An Illustrated History of British Theatre and Performance
Title | An Illustrated History of British Theatre and Performance PDF eBook |
Author | Robert Leach |
Publisher | Routledge |
Pages | 1004 |
Release | 2018-12-21 |
Genre | Art |
ISBN | 0429873336 |
An Illustrated History of British Theatre and Performance chronicles the history and development of theatre from the Roman era to the present day. As the most public of arts, theatre constantly interacted with changing social, political and intellectual movements and ideas, and Robert Leach’s masterful work restores to the foreground of this evolution the contributions of women, gay people and ethnic minorities, as well as the theatres of the English regions, and of Wales and Scotland.
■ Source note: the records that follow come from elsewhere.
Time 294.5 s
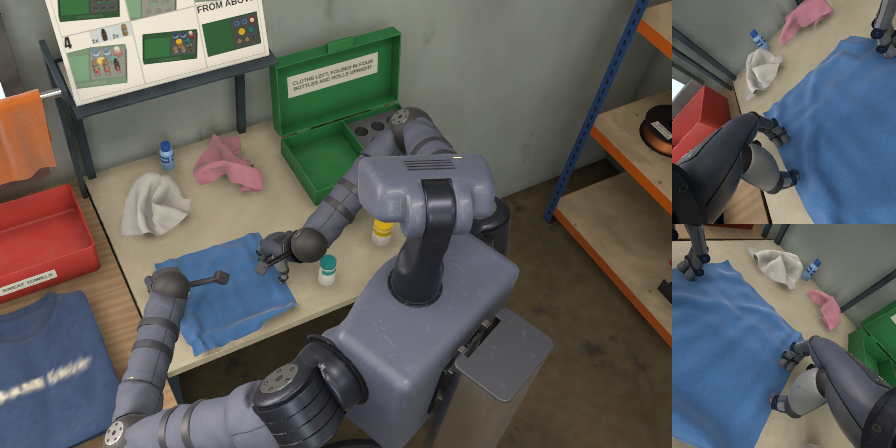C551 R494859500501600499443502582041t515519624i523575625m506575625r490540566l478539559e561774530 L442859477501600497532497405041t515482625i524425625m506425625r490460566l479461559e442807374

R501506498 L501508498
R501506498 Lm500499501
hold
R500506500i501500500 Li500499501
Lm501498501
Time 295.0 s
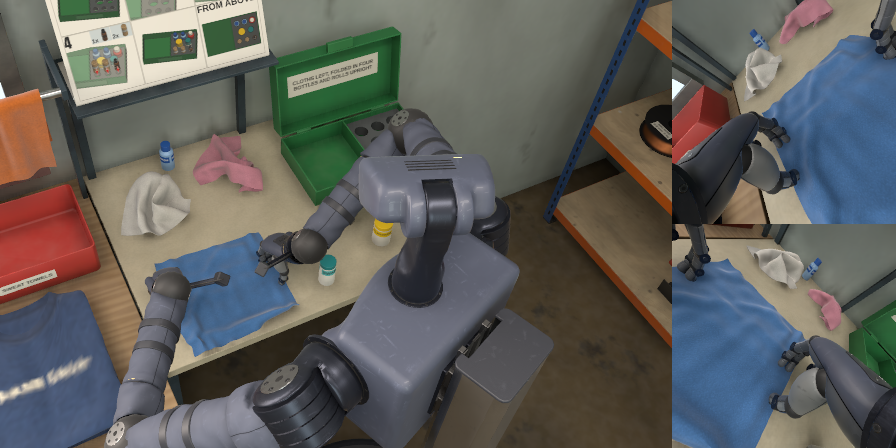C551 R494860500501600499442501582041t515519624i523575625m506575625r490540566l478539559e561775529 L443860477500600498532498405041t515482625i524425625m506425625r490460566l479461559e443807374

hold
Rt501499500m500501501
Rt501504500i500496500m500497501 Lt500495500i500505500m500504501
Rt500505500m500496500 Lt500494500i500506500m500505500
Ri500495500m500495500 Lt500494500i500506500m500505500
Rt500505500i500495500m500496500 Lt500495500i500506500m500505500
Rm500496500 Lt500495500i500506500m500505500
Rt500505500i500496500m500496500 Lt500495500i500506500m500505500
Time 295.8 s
Highly illustrated chapters trace the development of theatre through major plays from each period; evaluations of playwrights; contemporary dramatic theory; acting and acting companies; dance and music; the theatre buildings themselves; and the audience, while also highlighting enduring features of British theatre, from comic gags to the use of props. Continuing on from the Enlightenment, Volume Two of An Illustrated History of British Theatre and Performance leads its readers from the drama and performances of the Industrial Revolution to the latest digital theatre. Moving from Punch and Judy, castle spectres and penny showmen to Modernism and Postdramatic Theatre, Leach’s second volume triumphantly completes a collated account of all the British Theatre History knowledge anyone could ever need.
The Cambridge Companion to Victorian and Edwardian Theatre
Title | The Cambridge Companion to Victorian and Edwardian Theatre PDF eBook |
Author | Kerry Powell |
Publisher | Cambridge University Press |
Pages | 312 |
Release | 2004-02-19 |
Genre | Drama |
ISBN | 9780521795364 |
This Companion is designed for readers interested in the creation, production and interpretation of Victorian and Edwardian theatre in its own time and on the contemporary stage. The volume opens with an introduction surveying the theatre of the time, followed by an essay contextualizing the theatre within the culture as a whole. Succeeding chapters examine performance, production, and theatre, including the music, the actors, stagecraft and the audience; plays and playwriting and issues of class and gender. Chapters also deal with comedy, farce, melodrama, and the economics of the theatre.